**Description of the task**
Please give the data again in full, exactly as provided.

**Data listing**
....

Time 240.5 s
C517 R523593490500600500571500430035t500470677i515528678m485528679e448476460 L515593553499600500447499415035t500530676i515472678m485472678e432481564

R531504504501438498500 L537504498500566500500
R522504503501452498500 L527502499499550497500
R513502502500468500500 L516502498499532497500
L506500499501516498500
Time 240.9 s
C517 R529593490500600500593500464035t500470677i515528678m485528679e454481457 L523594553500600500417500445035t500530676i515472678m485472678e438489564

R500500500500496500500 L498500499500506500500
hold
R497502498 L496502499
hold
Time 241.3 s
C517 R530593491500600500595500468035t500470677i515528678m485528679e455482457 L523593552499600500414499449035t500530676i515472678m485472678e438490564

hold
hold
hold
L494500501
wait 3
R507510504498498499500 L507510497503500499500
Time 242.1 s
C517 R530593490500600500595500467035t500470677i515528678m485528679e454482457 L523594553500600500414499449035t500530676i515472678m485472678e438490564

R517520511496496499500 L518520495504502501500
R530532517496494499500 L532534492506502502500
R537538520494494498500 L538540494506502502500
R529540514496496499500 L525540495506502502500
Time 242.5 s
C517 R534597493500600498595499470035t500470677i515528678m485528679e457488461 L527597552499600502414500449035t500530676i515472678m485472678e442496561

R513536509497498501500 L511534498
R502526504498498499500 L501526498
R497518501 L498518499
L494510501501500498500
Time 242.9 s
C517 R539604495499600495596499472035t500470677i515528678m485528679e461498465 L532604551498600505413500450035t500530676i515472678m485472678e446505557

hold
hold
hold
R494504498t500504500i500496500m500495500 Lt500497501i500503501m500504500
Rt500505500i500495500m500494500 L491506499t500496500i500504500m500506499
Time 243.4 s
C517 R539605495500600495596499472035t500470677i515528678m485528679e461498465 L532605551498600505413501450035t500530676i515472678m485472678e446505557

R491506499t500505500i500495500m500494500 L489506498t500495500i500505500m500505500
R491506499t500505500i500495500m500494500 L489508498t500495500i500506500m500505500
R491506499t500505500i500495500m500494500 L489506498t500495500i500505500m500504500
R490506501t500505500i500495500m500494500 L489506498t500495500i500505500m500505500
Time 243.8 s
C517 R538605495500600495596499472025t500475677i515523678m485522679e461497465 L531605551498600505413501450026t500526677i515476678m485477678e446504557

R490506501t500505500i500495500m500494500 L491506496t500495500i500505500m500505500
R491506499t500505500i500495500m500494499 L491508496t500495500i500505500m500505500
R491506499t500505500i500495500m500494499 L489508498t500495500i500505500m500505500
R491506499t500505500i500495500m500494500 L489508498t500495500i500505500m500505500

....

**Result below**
Time 240.5 s
C517 R523593490500600500571500430035t500470677i515528678m485528679e448476460 L515593553499600500447499415035t500530676i515472678m485472678e432481564

R531504504501438498500 L537504498500566500500
R522504503501452498500 L527502499499550497500
R513502502500468500500 L516502498499532497500
L506500499501516498500
Time 240.9 s
C517 R529593490500600500593500464035t500470677i515528678m485528679e454481457 L523594553500600500417500445035t500530676i515472678m485472678e438489564

R500500500500496500500 L498500499500506500500
hold
R497502498 L496502499
hold
Time 241.3 s
C517 R530593491500600500595500468035t500470677i515528678m485528679e455482457 L523593552499600500414499449035t500530676i515472678m485472678e438490564

hold
hold
hold
L494500501
wait 3
R507510504498498499500 L507510497503500499500
Time 242.1 s
C517 R530593490500600500595500467035t500470677i515528678m485528679e454482457 L523594553500600500414499449035t500530676i515472678m485472678e438490564

R517520511496496499500 L518520495504502501500
R530532517496494499500 L532534492506502502500
R537538520494494498500 L538540494506502502500
R529540514496496499500 L525540495506502502500
Time 242.5 s
C517 R534597493500600498595499470035t500470677i515528678m485528679e457488461 L527597552499600502414500449035t500530676i515472678m485472678e442496561

R513536509497498501500 L511534498
R502526504498498499500 L501526498
R497518501 L498518499
L494510501501500498500
Time 242.9 s
C517 R539604495499600495596499472035t500470677i515528678m485528679e461498465 L532604551498600505413500450035t500530676i515472678m485472678e446505557

hold
hold
hold
R494504498t500504500i500496500m500495500 Lt500497501i500503501m500504500
Rt500505500i500495500m500494500 L491506499t500496500i500504500m500506499
Time 243.4 s
C517 R539605495500600495596499472035t500470677i515528678m485528679e461498465 L532605551498600505413501450035t500530676i515472678m485472678e446505557

R491506499t500505500i500495500m500494500 L489506498t500495500i500505500m500505500
R491506499t500505500i500495500m500494500 L489508498t500495500i500506500m500505500
R491506499t500505500i500495500m500494500 L489506498t500495500i500505500m500504500
R490506501t500505500i500495500m500494500 L489506498t500495500i500505500m500505500
Time 243.8 s
C517 R538605495500600495596499472025t500475677i515523678m485522679e461497465 L531605551498600505413501450026t500526677i515476678m485477678e446504557

R490506501t500505500i500495500m500494500 L491506496t500495500i500505500m500505500
R491506499t500505500i500495500m500494499 L491508496t500495500i500505500m500505500
R491506499t500505500i500495500m500494499 L489508498t500495500i500505500m500505500
R491506499t500505500i500495500m500494500 L489508498t500495500i500505500m500505500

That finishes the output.